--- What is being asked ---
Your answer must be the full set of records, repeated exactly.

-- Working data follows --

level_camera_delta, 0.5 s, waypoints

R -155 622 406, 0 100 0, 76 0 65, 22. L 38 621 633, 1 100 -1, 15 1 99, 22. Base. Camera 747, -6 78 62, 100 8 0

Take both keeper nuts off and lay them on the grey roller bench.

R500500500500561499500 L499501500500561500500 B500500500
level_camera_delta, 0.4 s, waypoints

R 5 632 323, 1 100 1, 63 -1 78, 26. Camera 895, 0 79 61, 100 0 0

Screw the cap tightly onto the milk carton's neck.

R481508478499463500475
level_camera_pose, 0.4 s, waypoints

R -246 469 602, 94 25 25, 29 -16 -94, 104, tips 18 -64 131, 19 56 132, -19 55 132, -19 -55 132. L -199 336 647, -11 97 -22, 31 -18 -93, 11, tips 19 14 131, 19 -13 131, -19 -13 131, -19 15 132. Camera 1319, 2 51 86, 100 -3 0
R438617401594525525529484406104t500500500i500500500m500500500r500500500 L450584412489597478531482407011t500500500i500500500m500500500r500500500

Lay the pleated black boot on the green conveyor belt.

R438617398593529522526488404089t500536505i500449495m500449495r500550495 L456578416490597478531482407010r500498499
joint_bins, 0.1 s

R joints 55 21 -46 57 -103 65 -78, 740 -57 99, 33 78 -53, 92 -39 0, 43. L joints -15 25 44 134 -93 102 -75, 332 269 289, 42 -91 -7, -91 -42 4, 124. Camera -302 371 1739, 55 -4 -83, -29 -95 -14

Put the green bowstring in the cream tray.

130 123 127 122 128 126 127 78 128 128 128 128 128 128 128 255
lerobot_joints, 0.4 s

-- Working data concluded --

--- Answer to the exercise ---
level_camera_delta, 0.5 s, waypoints

R -155 622 406, 0 100 0, 76 0 65, 22. L 38 621 633, 1 100 -1, 15 1 99, 22. Base. Camera 747, -6 78 62, 100 8 0

Take both keeper nuts off and lay them on the grey roller bench.

R500500500500561499500 L499501500500561500500 B500500500
level_camera_delta, 0.4 s, waypoints

R 5 632 323, 1 100 1, 63 -1 78, 26. Camera 895, 0 79 61, 100 0 0

Screw the cap tightly onto the milk carton's neck.

R481508478499463500475
level_camera_pose, 0.4 s, waypoints

R -246 469 602, 94 25 25, 29 -16 -94, 104, tips 18 -64 131, 19 56 132, -19 55 132, -19 -55 132. L -199 336 647, -11 97 -22, 31 -18 -93, 11, tips 19 14 131, 19 -13 131, -19 -13 131, -19 15 132. Camera 1319, 2 51 86, 100 -3 0
R438617401594525525529484406104t500500500i500500500m500500500r500500500 L450584412489597478531482407011t500500500i500500500m500500500r500500500

Lay the pleated black boot on the green conveyor belt.

R438617398593529522526488404089t500536505i500449495m500449495r500550495 L456578416490597478531482407010r500498499
joint_bins, 0.1 s

R joints 55 21 -46 57 -103 65 -78, 740 -57 99, 33 78 -53, 92 -39 0, 43. L joints -15 25 44 134 -93 102 -75, 332 269 289, 42 -91 -7, -91 -42 4, 124. Camera -302 371 1739, 55 -4 -83, -29 -95 -14

Put the green bowstring in the cream tray.

130 123 127 122 128 126 127 78 128 128 128 128 128 128 128 255
lerobot_joints, 0.4 s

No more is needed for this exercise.